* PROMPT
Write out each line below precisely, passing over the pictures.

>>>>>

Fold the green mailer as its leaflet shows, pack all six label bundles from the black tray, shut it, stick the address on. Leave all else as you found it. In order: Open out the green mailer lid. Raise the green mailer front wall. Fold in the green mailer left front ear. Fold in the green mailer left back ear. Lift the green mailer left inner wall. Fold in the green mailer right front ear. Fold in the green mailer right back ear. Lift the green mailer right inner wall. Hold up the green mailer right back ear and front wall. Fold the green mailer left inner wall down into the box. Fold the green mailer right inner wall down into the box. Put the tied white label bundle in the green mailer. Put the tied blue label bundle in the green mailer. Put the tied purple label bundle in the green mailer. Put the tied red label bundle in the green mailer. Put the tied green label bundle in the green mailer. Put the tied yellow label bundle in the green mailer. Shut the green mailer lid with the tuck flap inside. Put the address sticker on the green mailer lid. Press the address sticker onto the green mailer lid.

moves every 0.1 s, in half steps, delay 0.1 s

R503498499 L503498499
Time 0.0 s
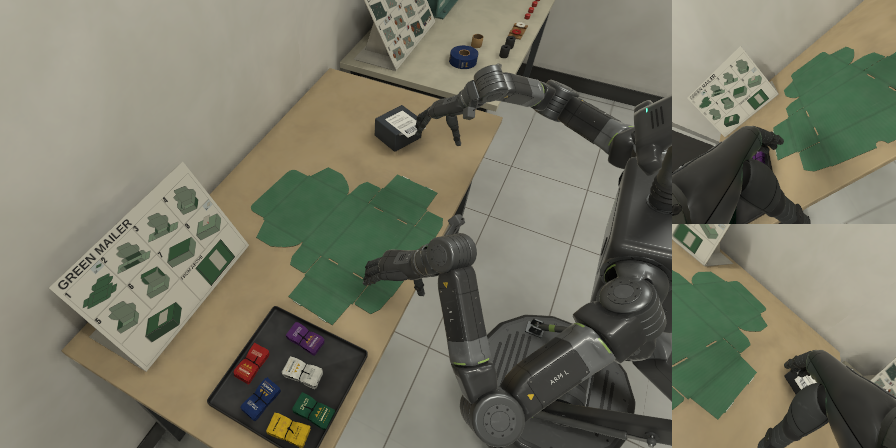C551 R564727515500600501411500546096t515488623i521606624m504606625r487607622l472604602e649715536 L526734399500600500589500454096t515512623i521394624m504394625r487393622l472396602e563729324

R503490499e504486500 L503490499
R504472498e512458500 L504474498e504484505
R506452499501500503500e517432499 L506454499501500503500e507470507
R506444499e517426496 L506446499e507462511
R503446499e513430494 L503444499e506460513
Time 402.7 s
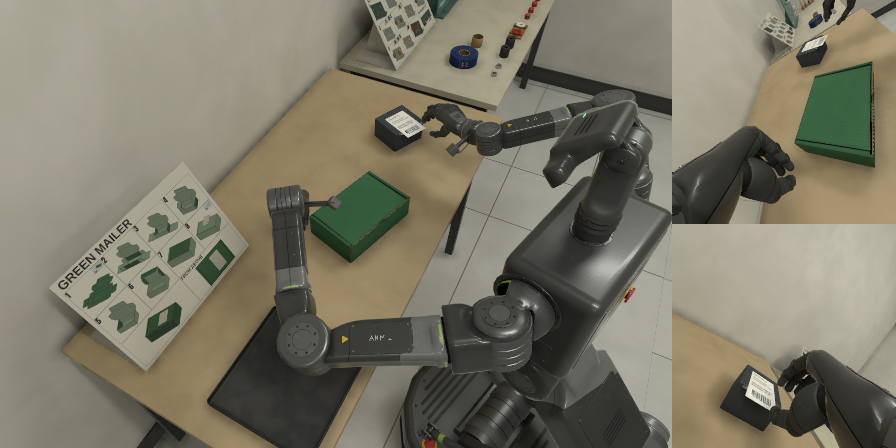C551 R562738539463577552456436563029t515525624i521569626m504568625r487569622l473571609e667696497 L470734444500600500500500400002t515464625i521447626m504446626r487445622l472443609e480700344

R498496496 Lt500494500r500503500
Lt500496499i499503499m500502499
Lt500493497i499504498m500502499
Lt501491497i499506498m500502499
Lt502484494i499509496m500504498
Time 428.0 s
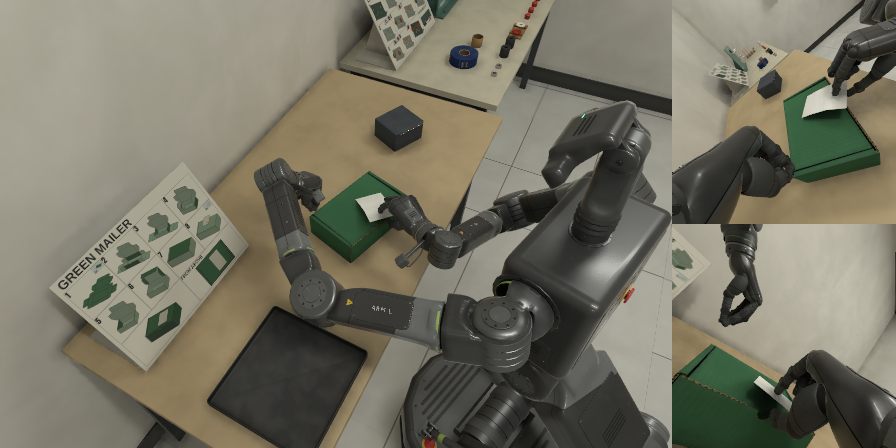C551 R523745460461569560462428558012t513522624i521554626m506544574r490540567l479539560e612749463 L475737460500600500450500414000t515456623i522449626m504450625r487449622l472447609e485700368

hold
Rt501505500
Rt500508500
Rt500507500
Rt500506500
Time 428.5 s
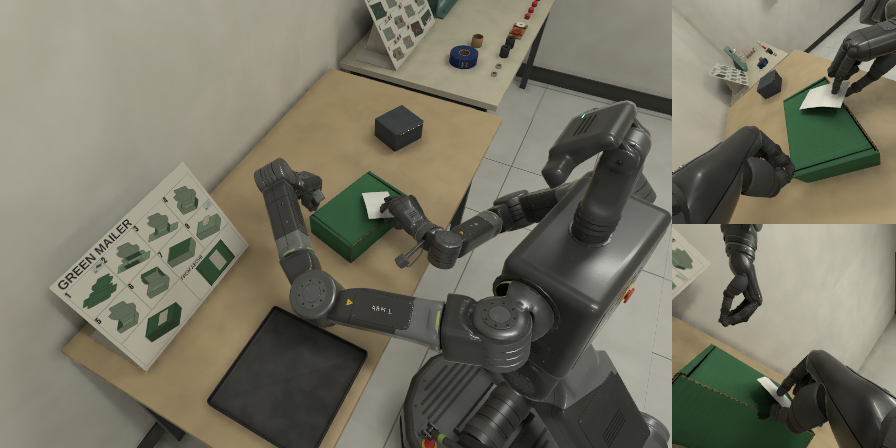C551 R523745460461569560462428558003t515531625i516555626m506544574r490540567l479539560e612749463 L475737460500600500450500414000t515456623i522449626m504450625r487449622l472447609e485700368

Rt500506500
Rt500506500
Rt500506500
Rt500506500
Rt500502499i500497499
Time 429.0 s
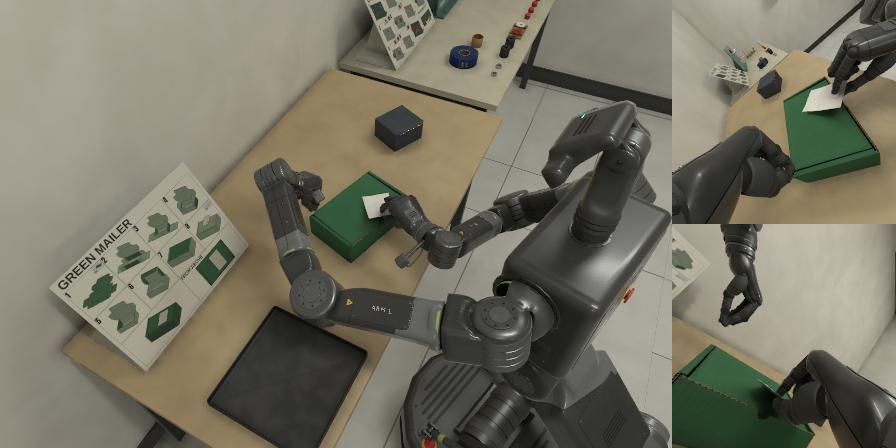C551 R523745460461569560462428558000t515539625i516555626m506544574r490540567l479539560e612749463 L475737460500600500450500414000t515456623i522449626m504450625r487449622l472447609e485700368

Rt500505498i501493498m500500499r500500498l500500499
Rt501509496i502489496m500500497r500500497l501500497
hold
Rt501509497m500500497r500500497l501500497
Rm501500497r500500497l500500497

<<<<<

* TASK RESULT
Fold the green mailer as its leaflet shows, pack all six label bundles from the black tray, shut it, stick the address on. Leave all else as you found it. In order: Open out the green mailer lid. Raise the green mailer front wall. Fold in the green mailer left front ear. Fold in the green mailer left back ear. Lift the green mailer left inner wall. Fold in the green mailer right front ear. Fold in the green mailer right back ear. Lift the green mailer right inner wall. Hold up the green mailer right back ear and front wall. Fold the green mailer left inner wall down into the box. Fold the green mailer right inner wall down into the box. Put the tied white label bundle in the green mailer. Put the tied blue label bundle in the green mailer. Put the tied purple label bundle in the green mailer. Put the tied red label bundle in the green mailer. Put the tied green label bundle in the green mailer. Put the tied yellow label bundle in the green mailer. Shut the green mailer lid with the tuck flap inside. Put the address sticker on the green mailer lid. Press the address sticker onto the green mailer lid.

moves every 0.1 s, in half steps, delay 0.1 s

R503498499 L503498499
Time 0.0 s
C551 R564727515500600501411500546096t515488623i521606624m504606625r487607622l472604602e649715536 L526734399500600500589500454096t515512623i521394624m504394625r487393622l472396602e563729324

R503490499e504486500 L503490499
R504472498e512458500 L504474498e504484505
R506452499501500503500e517432499 L506454499501500503500e507470507
R506444499e517426496 L506446499e507462511
R503446499e513430494 L503444499e506460513
Time 402.7 s
C551 R562738539463577552456436563029t515525624i521569626m504568625r487569622l473571609e667696497 L470734444500600500500500400002t515464625i521447626m504446626r487445622l472443609e480700344

R498496496 Lt500494500r500503500
Lt500496499i499503499m500502499
Lt500493497i499504498m500502499
Lt501491497i499506498m500502499
Lt502484494i499509496m500504498
Time 428.0 s
C551 R523745460461569560462428558012t513522624i521554626m506544574r490540567l479539560e612749463 L475737460500600500450500414000t515456623i522449626m504450625r487449622l472447609e485700368

hold
Rt501505500
Rt500508500
Rt500507500
Rt500506500
Time 428.5 s
C551 R523745460461569560462428558003t515531625i516555626m506544574r490540567l479539560e612749463 L475737460500600500450500414000t515456623i522449626m504450625r487449622l472447609e485700368

Rt500506500
Rt500506500
Rt500506500
Rt500506500
Rt500502499i500497499
Time 429.0 s
C551 R523745460461569560462428558000t515539625i516555626m506544574r490540567l479539560e612749463 L475737460500600500450500414000t515456623i522449626m504450625r487449622l472447609e485700368

Rt500505498i501493498m500500499r500500498l500500499
Rt501509496i502489496m500500497r500500497l501500497
hold
Rt501509497m500500497r500500497l501500497
Rm501500497r500500497l500500497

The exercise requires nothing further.